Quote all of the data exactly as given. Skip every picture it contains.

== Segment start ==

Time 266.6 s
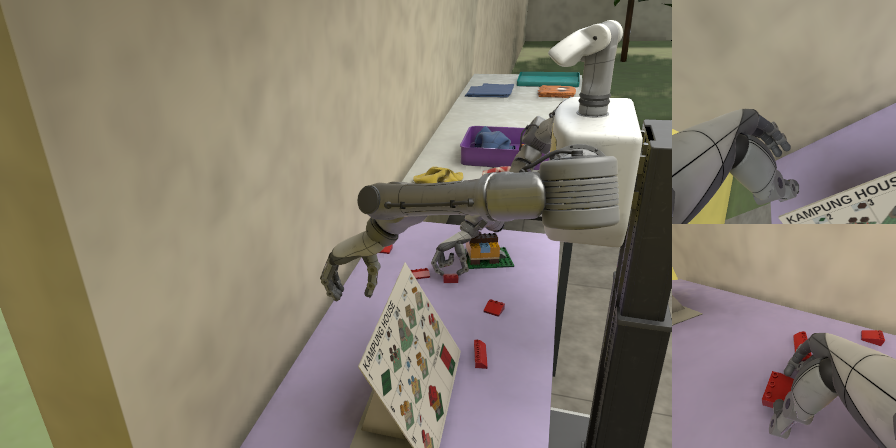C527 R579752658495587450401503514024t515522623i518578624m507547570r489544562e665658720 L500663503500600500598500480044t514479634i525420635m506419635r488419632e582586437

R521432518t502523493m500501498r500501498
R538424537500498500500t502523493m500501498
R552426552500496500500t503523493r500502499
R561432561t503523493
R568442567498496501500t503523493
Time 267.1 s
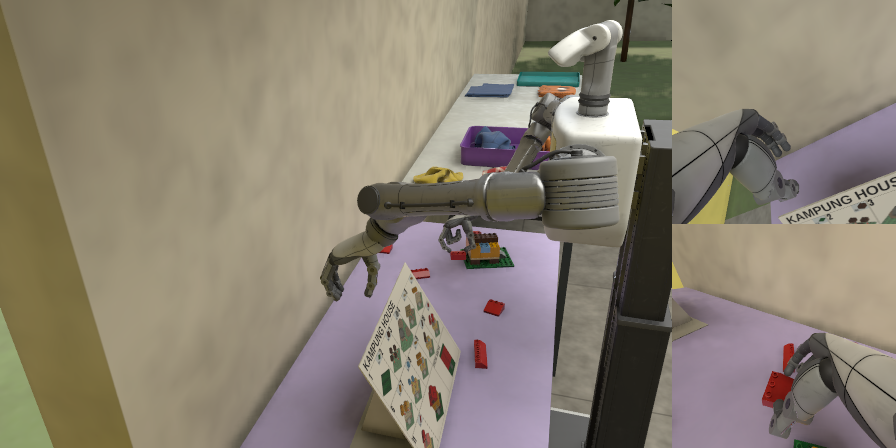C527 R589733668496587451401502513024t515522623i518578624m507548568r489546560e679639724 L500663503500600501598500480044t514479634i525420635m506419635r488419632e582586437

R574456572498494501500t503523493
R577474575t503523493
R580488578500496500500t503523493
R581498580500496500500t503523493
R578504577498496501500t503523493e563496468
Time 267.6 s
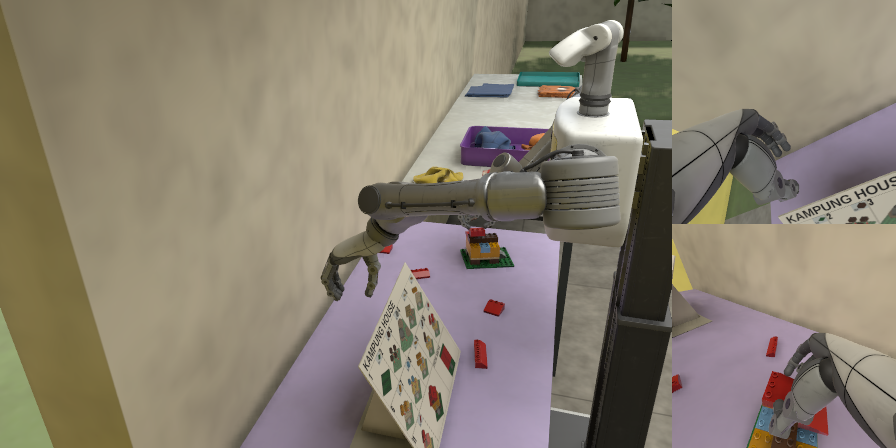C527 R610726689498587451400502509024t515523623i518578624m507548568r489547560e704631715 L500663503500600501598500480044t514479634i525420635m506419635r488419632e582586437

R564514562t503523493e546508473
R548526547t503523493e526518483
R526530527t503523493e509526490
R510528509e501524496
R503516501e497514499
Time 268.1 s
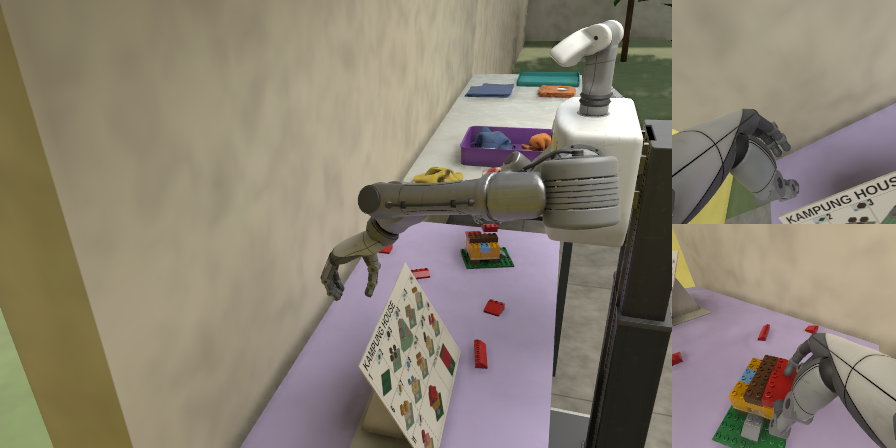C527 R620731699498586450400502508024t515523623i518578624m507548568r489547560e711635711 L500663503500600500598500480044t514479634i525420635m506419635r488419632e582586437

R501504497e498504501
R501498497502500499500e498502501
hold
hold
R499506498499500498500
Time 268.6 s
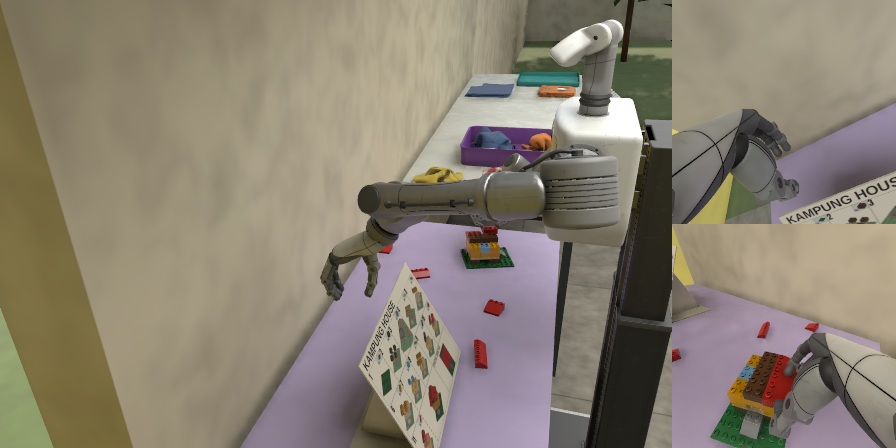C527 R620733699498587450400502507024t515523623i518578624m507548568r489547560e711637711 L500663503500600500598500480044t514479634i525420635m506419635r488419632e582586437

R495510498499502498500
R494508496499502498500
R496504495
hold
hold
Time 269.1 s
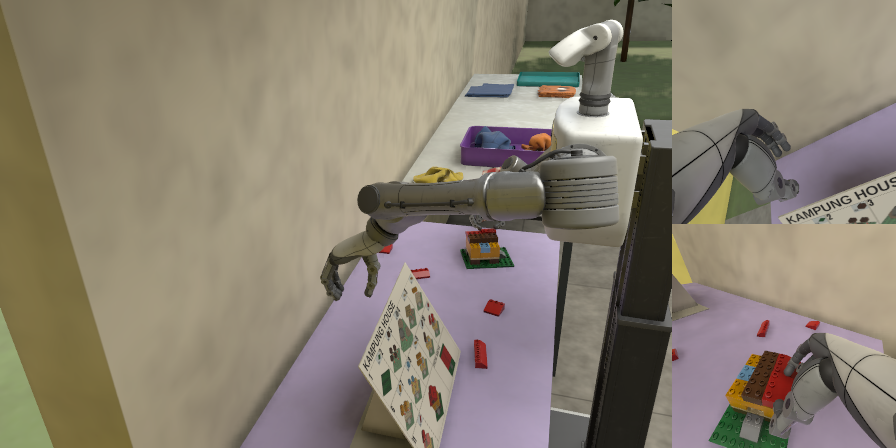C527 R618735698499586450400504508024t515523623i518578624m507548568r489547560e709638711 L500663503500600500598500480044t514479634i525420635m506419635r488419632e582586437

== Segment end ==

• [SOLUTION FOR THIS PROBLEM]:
Time 266.6 s
C527 R579752658495587450401503514024t515522623i518578624m507547570r489544562e665658720 L500663503500600500598500480044t514479634i525420635m506419635r488419632e582586437

R521432518t502523493m500501498r500501498
R538424537500498500500t502523493m500501498
R552426552500496500500t503523493r500502499
R561432561t503523493
R568442567498496501500t503523493
Time 267.1 s
C527 R589733668496587451401502513024t515522623i518578624m507548568r489546560e679639724 L500663503500600501598500480044t514479634i525420635m506419635r488419632e582586437

R574456572498494501500t503523493
R577474575t503523493
R580488578500496500500t503523493
R581498580500496500500t503523493
R578504577498496501500t503523493e563496468
Time 267.6 s
C527 R610726689498587451400502509024t515523623i518578624m507548568r489547560e704631715 L500663503500600501598500480044t514479634i525420635m506419635r488419632e582586437

R564514562t503523493e546508473
R548526547t503523493e526518483
R526530527t503523493e509526490
R510528509e501524496
R503516501e497514499
Time 268.1 s
C527 R620731699498586450400502508024t515523623i518578624m507548568r489547560e711635711 L500663503500600500598500480044t514479634i525420635m506419635r488419632e582586437

R501504497e498504501
R501498497502500499500e498502501
hold
hold
R499506498499500498500
Time 268.6 s
C527 R620733699498587450400502507024t515523623i518578624m507548568r489547560e711637711 L500663503500600500598500480044t514479634i525420635m506419635r488419632e582586437

R495510498499502498500
R494508496499502498500
R496504495
hold
hold
Time 269.1 s
C527 R618735698499586450400504508024t515523623i518578624m507548568r489547560e709638711 L500663503500600500598500480044t514479634i525420635m506419635r488419632e582586437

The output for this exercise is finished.